July 19th, 2007 at 1:28 pm
DocChuck
I certainly hope you were not part of that pack of braying donkeys sitting at the bar making ill-advised and tasteless comments about my wife. I enjoy her ample girth, thank you very much.
If you were, I shall seek out your ISP number forthwith.
July 20th, 2007 at 7:55 am
MasterShucker
No, I was amongst the howling dingos seated near the kitchen. We didn’t think you could hear our comments over the slurping noise! Sorry about that. I will save you some trouble and provide my ISP number here: 12
July 20th, 2007 at 11:56 am
DocChuck
I have reported your ISP to the international internet authorities.
As I am sure you noticed, my wife (also a PhD, like me) bears a stiking resemblance to the “comely” Bea Arthur and as such regularly performs at Shuckers and various and sundry supper clubs in the area. The “fine” people at Shuckers have agreed to sponsor her and provide her with limitless amounts of their toothsome spinach dip.

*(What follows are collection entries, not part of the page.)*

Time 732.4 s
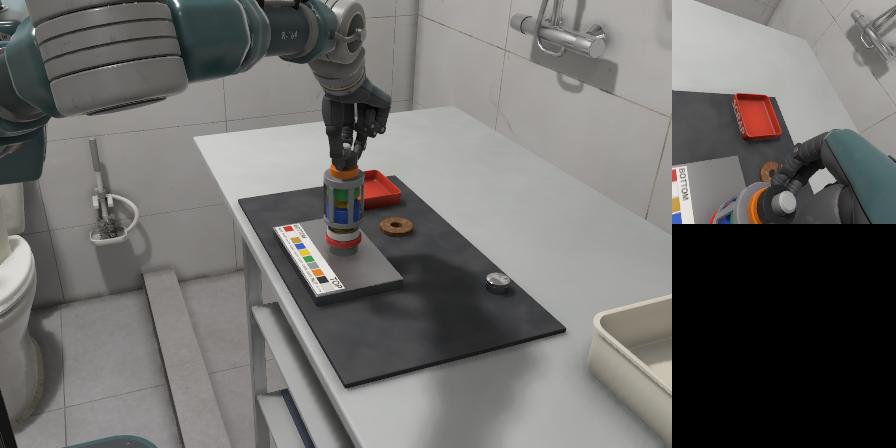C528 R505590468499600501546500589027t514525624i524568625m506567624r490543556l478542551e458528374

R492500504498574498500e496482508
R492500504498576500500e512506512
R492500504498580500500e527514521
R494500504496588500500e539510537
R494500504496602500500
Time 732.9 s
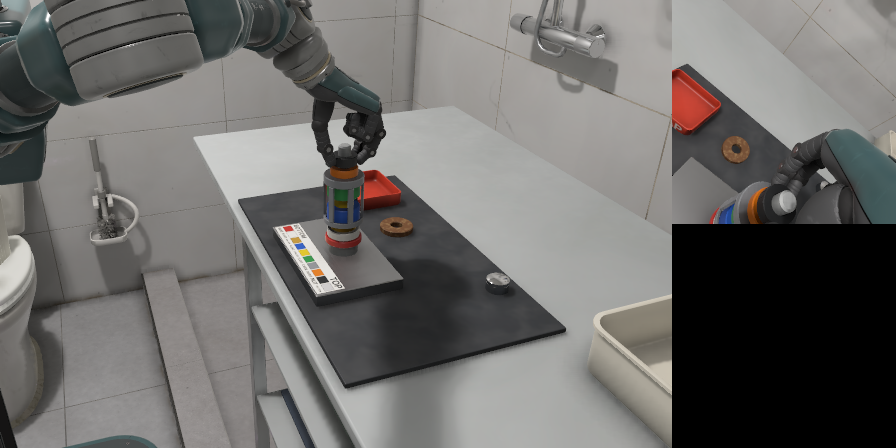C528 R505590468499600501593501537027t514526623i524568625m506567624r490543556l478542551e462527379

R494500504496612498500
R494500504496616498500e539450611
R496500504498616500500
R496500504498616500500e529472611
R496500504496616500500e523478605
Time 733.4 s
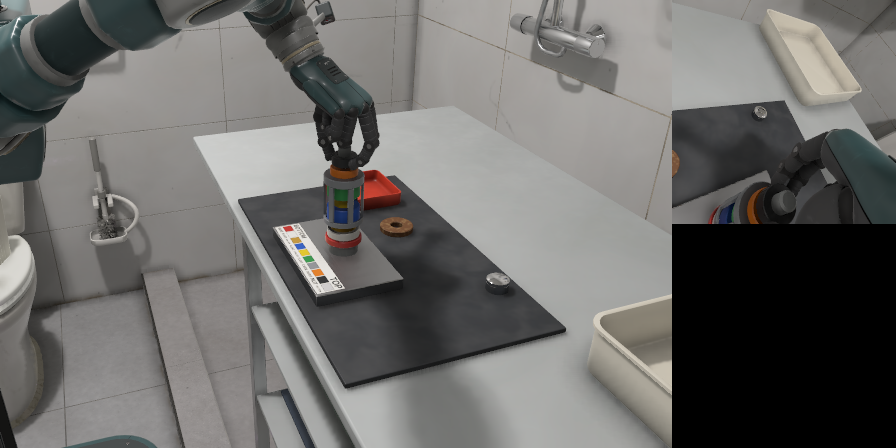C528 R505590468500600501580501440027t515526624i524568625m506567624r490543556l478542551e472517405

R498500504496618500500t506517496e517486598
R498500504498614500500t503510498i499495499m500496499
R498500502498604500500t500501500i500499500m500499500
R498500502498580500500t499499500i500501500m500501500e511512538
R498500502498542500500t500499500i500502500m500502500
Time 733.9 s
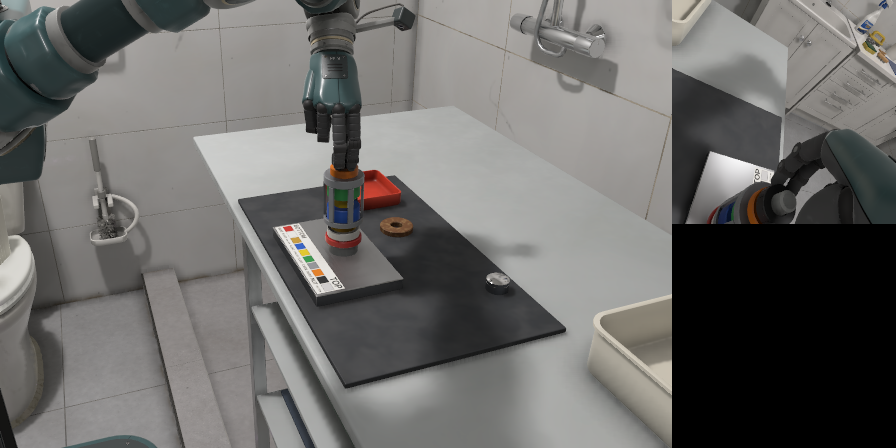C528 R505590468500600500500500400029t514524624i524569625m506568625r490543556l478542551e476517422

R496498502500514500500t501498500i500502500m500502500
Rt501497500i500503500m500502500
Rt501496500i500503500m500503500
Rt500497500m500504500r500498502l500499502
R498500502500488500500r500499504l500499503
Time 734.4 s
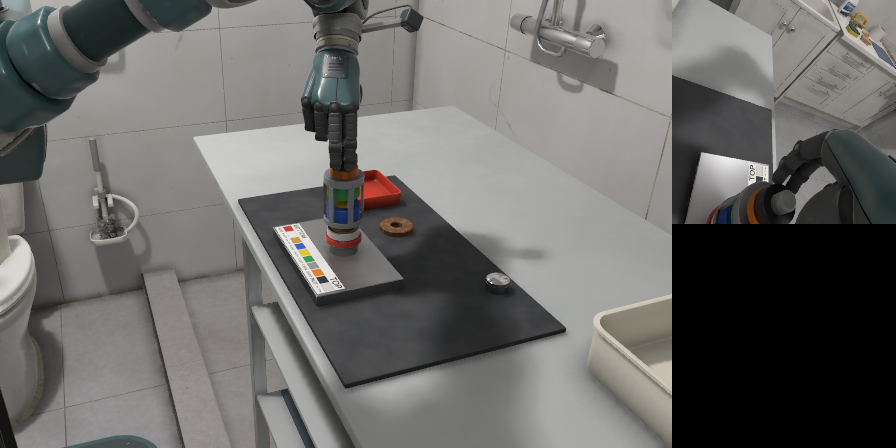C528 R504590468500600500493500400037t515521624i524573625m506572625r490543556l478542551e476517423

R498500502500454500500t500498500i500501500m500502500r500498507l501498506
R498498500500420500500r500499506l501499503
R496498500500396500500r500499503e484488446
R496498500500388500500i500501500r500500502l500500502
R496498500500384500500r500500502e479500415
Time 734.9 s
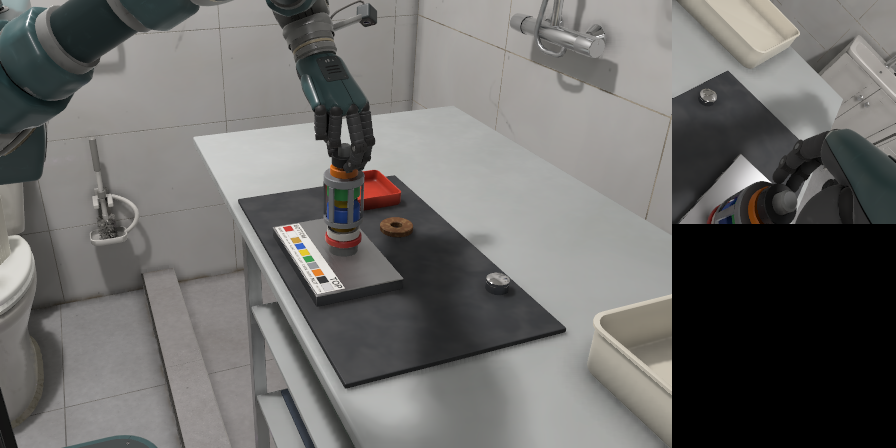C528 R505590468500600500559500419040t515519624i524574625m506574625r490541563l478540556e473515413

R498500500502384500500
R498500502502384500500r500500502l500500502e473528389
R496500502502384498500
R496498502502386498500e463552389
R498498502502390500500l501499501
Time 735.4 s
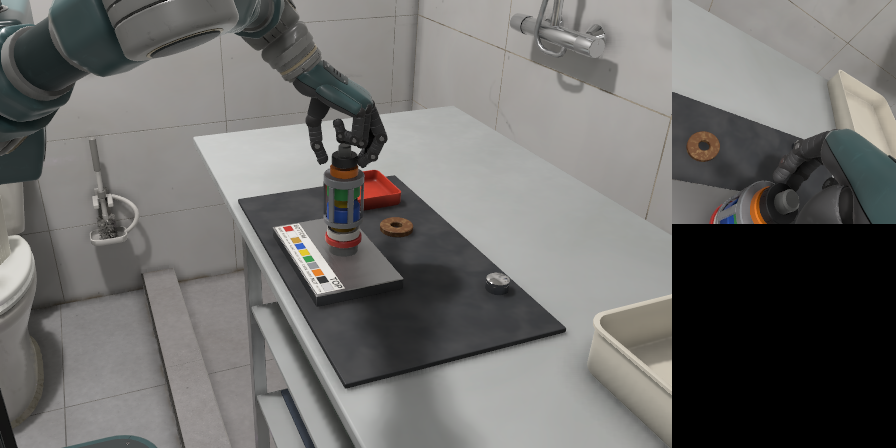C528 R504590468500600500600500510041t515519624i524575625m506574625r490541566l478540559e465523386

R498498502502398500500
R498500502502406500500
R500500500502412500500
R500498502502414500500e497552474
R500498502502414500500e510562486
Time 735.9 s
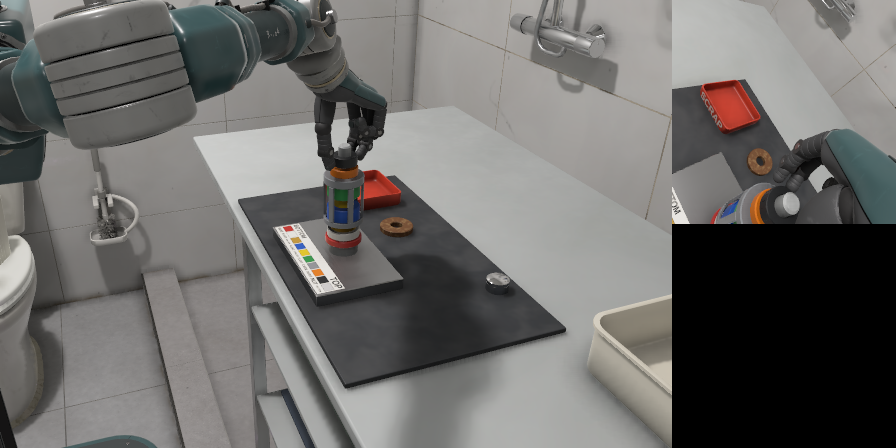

Of course, with your lack of education, wealth and social standing you and your rabid pack of dingoes merely stew in the toxic juices of your own jealousy over the spectacle that is MY WIFE.
July 20th, 2007 at 1:13 pm
MasterShucker
Yes, I am intimately familiar with the Friday Night Drag Show. Your wife’s obtrusively perspicuous rendition of “Wake Me Up (Before You Go Go)” truly brought a tear to my eye. And if you don’t mind me saying so sir, you cut a fine jib yourself in your Tommy Bahama shirt and Tilley hat!
December 3rd, 2007 at 1:14 pm
chiifOnade
My name is Louise, (also posting as “chiffOnade”, “realchiffonade”, “MasterShucker”, “DocChuck” and dozens of other names).
I am a general failure in life: divorced four times, contracted HepC (because of my 6 tattoos and body piercings), born to an illegal italian immigrant, factory-worker mom … she didn’t know who the father was.
A guy who I met on the internet lured me from Brooklyn to Clearwater, Florida, and then dumped me for another broad. Now I have to live on welfare. My illegitimate daughter has been in jail (drug charges) until recently, and she still won’t speak to me (blames ME for coming to Flroida).
Right now, I am ina relationship with a 400-pound slab of obese meat called the “Manager”, but at least he helps buy me food (when I “take care” of him). I may be 50 years old, fat, and ugly, but I REALLY know how to service a man.
Won’t somebody help me get back to Brooklyn?
December 8th, 2007 at 6:51 pm
DocChuck's Psychiatrist
Chas! It is “good” to see you are still “alive”. I WAS getting “concerned”.
December 10th, 2007 at 7:48 am
Mrs. DockChuck
I’m so sorry. My husband heavily abuses nasal spray and believes himself to be Louise Fletcher the nurse in One Flew Over the Cuckoo’s Nest when under the influence.